GuidesAPI ReferenceDiscussions
GuidesBlogPlatform

Tracking DataStage

Overview

With Databand, you can track the execution of your DataStage jobs. This is achieved through the use of a syncer that will scan your DataStage project every few seconds and report on collected metadata from any jobs that have been run. With the metadata collected, you can enable powerful alerting to notify your data team on the health of your jobs and the quality of your inputs and outputs.

Available Alerting

Databand natively offers the following alerts for your DataStage job runs:

  • Run and task state alerts (e.g. running, successful, failed, etc.)
  • Run duration alerts
    • anomaly detection
    • percent ranges (e.g. duration within 20% of 100 seconds)
    • basic comparison operators (e.g. duration > 100 seconds)
  • Schema changes for inputs and outputs
    • new columns added
    • old columns removed
    • datatypes of existing columns changed
  • Record counts for inputs and outputs
    • anomaly detection
    • percent ranges (e.g. record count within 20% of 100,000 rows)
    • basic comparison operators (e.g. record count > 100,000 rows)

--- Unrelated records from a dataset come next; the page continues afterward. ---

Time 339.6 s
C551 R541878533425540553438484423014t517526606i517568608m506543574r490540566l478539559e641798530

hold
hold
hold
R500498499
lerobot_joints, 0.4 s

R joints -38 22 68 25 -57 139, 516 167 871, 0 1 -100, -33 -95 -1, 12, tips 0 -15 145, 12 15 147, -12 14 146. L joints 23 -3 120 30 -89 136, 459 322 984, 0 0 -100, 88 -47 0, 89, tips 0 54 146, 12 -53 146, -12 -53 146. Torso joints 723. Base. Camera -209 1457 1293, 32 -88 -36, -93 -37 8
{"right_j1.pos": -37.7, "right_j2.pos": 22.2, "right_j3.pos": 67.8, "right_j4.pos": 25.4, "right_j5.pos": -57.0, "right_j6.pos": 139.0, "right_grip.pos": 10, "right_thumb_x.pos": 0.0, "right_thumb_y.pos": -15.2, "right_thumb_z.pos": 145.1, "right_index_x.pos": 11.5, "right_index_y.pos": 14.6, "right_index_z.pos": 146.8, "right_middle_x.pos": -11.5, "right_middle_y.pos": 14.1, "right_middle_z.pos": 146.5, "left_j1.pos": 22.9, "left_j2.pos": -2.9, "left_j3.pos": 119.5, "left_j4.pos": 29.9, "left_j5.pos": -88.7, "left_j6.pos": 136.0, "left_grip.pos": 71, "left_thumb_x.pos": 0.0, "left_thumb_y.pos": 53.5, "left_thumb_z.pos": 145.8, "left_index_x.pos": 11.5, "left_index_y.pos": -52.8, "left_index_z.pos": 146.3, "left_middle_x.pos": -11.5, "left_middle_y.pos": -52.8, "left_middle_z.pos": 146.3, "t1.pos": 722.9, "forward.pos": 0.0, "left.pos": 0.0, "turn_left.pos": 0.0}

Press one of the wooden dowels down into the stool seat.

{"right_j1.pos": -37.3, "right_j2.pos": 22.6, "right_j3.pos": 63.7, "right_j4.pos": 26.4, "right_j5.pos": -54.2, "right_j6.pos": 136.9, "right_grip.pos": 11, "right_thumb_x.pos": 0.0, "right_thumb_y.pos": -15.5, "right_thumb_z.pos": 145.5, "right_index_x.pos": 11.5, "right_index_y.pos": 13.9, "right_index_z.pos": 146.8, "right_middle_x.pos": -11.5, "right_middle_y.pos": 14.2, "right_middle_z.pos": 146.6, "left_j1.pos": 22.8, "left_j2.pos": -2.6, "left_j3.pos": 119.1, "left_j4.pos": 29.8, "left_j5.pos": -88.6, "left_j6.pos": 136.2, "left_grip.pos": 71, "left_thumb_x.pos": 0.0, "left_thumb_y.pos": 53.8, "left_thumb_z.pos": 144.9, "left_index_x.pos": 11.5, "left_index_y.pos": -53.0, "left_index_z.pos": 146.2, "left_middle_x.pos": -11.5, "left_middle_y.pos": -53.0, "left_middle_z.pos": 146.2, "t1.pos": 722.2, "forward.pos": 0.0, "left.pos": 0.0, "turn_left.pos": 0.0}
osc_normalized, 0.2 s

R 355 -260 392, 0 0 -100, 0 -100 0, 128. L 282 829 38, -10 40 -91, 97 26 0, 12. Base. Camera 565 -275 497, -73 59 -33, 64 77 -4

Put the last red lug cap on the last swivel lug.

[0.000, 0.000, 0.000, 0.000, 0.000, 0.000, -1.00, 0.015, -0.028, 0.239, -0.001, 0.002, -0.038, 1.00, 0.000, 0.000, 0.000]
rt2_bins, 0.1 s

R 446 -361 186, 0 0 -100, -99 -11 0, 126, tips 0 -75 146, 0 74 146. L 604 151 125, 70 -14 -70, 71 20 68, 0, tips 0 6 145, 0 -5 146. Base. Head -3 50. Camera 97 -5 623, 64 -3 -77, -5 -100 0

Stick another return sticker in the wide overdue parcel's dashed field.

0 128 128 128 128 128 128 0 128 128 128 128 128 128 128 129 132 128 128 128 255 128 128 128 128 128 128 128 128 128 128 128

Creating a DataStage Syncer:

To begin monitoring your DataStage project in Databand, start by creating a DataStage syncer in the Databand UI:

  1. Click on Integrations in the lefthand menu.

  2. Click the Connect button under DataStage.

    datastage syncer

  3. Choose whether you are an on-prem user or a cloud user in the following popup:

    datastage user type

  4. Follow the additional steps in the section below that is relevant to your user type:

On-prem users

  1. In the syncer configuration, provide the following details, and then proceed to step 6:

    add datastage on-prem syncer

    • Syncer name - This will become the name of your DataStage syncer in the Databand UI.

    • Hostname - The URL you use to access your on-prem installation of DataStage.

    Select authentication method:

    • Basic authentication

      • Username/Password - The credentials you use to access your on-prem installation of DataStage.

    Advanced settings:

    • Number of threads - The number of concurrent threads to use on the DataStage API client. The default recommended value is 2.

Cloud users

  1. In the syncer configuration, provide the following details, and then proceed to step 6:

    add datastage cloud syncer

    • Syncer name - This will become the name of your DataStage syncer in the Databand UI.

    • API key - The API key will allow Databand to authenticate with your DataStage project. To generate a new API key for your user identity, follow these steps outlined in the IBM documentation.

    Advanced Settings:

    • Number of threads - The number of concurrent threads to use on the DataStage API client. The default recommended value is 2.

All users

  1. After providing the required parameters, click Next.

  2. You will be taken to a list of all DataStage projects that are accessible based on the authentication method previously provided. This will include any projects you've created yourself as well as any projects that have been shared with you. Select the projects that you would like for the syncer to monitor, and then click Save.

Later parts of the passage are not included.